Date of this Version
E. Nolasco. Evaluating the Efficacy of Whole Cooked Enriched Egg in Modulating Health-Beneficial Biological Activities. MS thesis, Department of Food Science and Technology, University of Nebraska-Lincoln, 2019.
The whole egg is known as nutritious food in the human diet with a wide reach due to its accessibility. It’s highly bioavailable proteins and dietary compounds, and their health-beneficial properties make the egg a potential functional food. Still, little is known about how the production and processing methods can modulate its potential health-beneficial properties. To attend the knowledge gaps, the study established objectives look to evaluate the effect of the hen breed, egg enrichment, and cooking methods. The hen breed and egg enrichment maintained overall the egg quality. Confirming the capacity of the egg industry of improving the egg nutritional quality.
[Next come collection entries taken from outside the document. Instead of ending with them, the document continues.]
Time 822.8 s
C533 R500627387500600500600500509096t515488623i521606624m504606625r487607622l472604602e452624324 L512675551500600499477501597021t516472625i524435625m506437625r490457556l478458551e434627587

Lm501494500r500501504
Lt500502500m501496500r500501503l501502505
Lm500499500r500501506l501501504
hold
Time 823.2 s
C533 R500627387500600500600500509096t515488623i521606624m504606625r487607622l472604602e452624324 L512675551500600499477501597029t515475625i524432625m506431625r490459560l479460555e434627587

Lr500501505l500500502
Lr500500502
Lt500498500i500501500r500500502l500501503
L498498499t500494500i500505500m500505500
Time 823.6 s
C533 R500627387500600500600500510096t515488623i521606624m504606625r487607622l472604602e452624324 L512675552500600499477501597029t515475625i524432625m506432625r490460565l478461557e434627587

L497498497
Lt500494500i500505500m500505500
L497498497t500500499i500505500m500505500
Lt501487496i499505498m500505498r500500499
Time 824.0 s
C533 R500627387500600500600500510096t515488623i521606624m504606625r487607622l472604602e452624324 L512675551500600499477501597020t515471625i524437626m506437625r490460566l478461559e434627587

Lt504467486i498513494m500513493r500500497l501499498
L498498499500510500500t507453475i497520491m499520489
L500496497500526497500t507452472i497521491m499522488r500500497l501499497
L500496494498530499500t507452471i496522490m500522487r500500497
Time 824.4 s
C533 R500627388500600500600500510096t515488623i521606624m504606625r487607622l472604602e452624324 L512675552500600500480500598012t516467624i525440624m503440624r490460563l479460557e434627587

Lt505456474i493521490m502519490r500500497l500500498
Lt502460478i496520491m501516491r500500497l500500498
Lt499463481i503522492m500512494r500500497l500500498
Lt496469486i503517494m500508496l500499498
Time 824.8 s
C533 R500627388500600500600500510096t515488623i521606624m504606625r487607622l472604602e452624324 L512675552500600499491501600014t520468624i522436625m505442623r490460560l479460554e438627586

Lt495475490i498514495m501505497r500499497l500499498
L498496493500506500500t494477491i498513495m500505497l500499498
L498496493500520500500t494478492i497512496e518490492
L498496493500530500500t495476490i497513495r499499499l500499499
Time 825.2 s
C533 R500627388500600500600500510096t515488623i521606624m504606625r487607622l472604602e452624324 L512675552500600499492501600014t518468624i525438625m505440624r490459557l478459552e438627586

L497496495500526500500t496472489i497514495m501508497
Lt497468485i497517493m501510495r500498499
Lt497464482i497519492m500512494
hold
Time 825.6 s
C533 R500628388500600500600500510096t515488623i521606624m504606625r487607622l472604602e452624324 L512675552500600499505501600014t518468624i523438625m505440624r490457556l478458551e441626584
The cooking of different whole egg samples did not influence its digestibility but alter the peptide concentration in its hydrolysate. Similarly, the hen breed, enrichment, and cooking methods modulated the whole egg bioactivity. The antioxidant activity indicated standard White Leghorn (WLH) eggs were suitable for frying while Rhode Island Red (RIR) eggs had a higher activity when boiled irrespective of diet. RIR boiled showed the highest antihypertensive capacity, suggesting a synergistic effect. The enriched whole egg tended to a higher antihypertensive capacity. The peptide profile obtained through mass spectrometry analysis suggested the activities related to the peptide size, intensity, and structure. The study highlights empower the egg industry on adding value to the egg while educating consumers on how to obtain health-benefits from the whole egg.